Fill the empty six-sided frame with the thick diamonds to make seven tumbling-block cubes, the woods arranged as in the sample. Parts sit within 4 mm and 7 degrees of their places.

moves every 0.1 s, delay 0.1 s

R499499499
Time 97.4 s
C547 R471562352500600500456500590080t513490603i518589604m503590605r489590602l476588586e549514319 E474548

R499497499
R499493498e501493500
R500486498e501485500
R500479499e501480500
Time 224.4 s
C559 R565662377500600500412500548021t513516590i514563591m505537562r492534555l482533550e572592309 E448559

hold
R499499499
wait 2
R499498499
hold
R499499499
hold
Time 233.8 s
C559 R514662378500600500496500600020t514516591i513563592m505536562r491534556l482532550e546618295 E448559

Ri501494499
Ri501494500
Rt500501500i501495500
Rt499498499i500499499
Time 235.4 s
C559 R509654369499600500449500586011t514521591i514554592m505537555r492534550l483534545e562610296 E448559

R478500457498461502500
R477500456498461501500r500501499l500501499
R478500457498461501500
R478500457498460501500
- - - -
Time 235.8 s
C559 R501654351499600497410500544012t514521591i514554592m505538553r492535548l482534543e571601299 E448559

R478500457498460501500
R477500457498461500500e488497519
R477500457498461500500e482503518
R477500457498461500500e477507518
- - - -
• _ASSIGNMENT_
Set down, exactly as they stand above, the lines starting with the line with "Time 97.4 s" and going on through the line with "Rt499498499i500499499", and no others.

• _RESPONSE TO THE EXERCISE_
Time 97.4 s
C547 R471562352500600500456500590080t513490603i518589604m503590605r489590602l476588586e549514319 E474548

R499497499
R499493498e501493500
R500486498e501485500
R500479499e501480500
Time 224.4 s
C559 R565662377500600500412500548021t513516590i514563591m505537562r492534555l482533550e572592309 E448559

hold
R499499499
wait 2
R499498499
hold
R499499499
hold
Time 233.8 s
C559 R514662378500600500496500600020t514516591i513563592m505536562r491534556l482532550e546618295 E448559

Ri501494499
Ri501494500
Rt500501500i501495500
Rt499498499i500499499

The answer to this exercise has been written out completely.